Meta a licencié 8 000 personnes et en a relocalisé 7 000. Le résultat : l’environnement de travail est irrespirable
Fin mai, Meta a procédé à la plus grande restructuration de son histoire : 8 000 employés ont été licenciés et 7 000 ont été transférés dans de nouveaux départements. Les fuites internes dressent un climat plutôt insupportable : le moral des équipes est au plus bas et l’agitation est généralisée. Dans ce contexte, un employé n’en peut plus et a explosé.
Que s’est-il passé ? Ils le racontent dans Wired. Lors d’une présentation interne impliquant des milliers de collaborateurs, l’un d’entre eux a ouvert son micro et a dit exactement ce qu’il pensait, sans filtre. Elle a déclaré qu’elle se sentait comme « la garce de l’entreprise » et a demandé à celui qui avait organisé l’appel de dire à un dirigeant de Meta que « c’est une merde ». Les détails sur l’identité du cadre ou de l’employé en colère n’ont pas été révélés, mais on sait qu’il faisait partie d’une nouvelle équipe appelée Applied AI, que certains employés appellent « le goulag ».
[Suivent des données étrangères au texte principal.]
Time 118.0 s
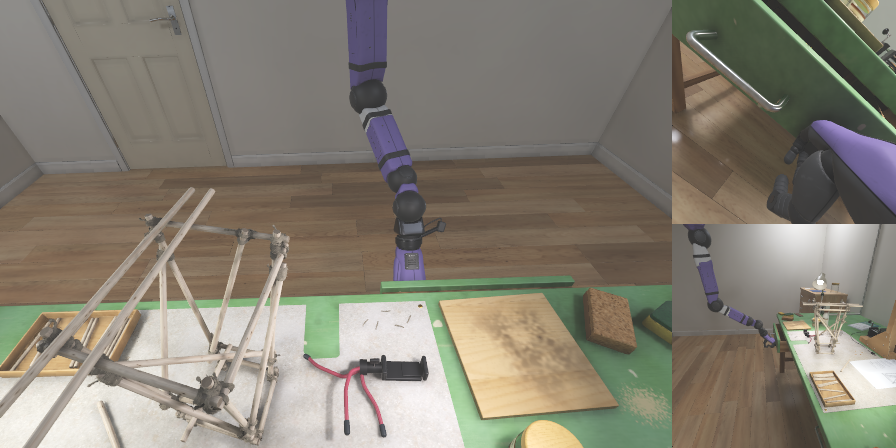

IA appliquée. Sur les 7 000 personnes relocalisées, au moins 6 500 sont arrivées ici. Son travail consiste à soutenir le département de superintelligence, où travaillent tous les galactiques de l’IA que Zuckerberg a embauchés l’année dernière. Wired s’est entretenu avec plusieurs de ces employés qui critiquent le fait que leur travail soit devenu mécanique, non créatif et démoralisant. La majorité des employés de ce nouveau département étaient des ingénieurs ou des chefs de produits dédiés au développement de logiciels, mais ils doivent désormais créer des énigmes et des problèmes qu’une IA doit résoudre. Ceux qui étaient choisis pour entrer dans cette unité ne pouvaient pas choisir d’aller dans un autre département : soit ils acceptaient le nouveau poste, soit ils sortaient avec les autres.
Dans une note interne, Zuckerberg lui-même a tenté de calmer le jeu, suggérant que c’était temporaire : « Le travail est essentiel à l’avancement de nos modèles et permet à des personnes très talentueuses de contribuer à ces efforts, pendant que nous créons d’autres postes dans lesquels ils pourront apporter leur contribution chez Meta dans les mois à venir. »
Il y a plus. Un mois s’est écoulé depuis l’annonce des licenciements. Un mois au cours duquel les salariés ne savaient pas s’ils allaient se retrouver à la rue ou non. Comme si cela ne suffisait pas, Meta a pris à cette époque une décision très controversée : elle a commencé à surveiller tout ce que les employés faisaient sur leur ordinateur. L’entreprise a installé un programme qui enregistrait périodiquement les clics et prenait des captures d’écran, non pas pour les contrôler (ou pas seulement pour cela), mais pour que son IA apprenne à effectuer les tâches quotidiennes. Plus de 1 600 employés ont signé une pétition demandant la suppression de ce programme, mais n’ont pu interrompre la collecte de données que pendant 30 minutes. Quelque chose est quelque chose.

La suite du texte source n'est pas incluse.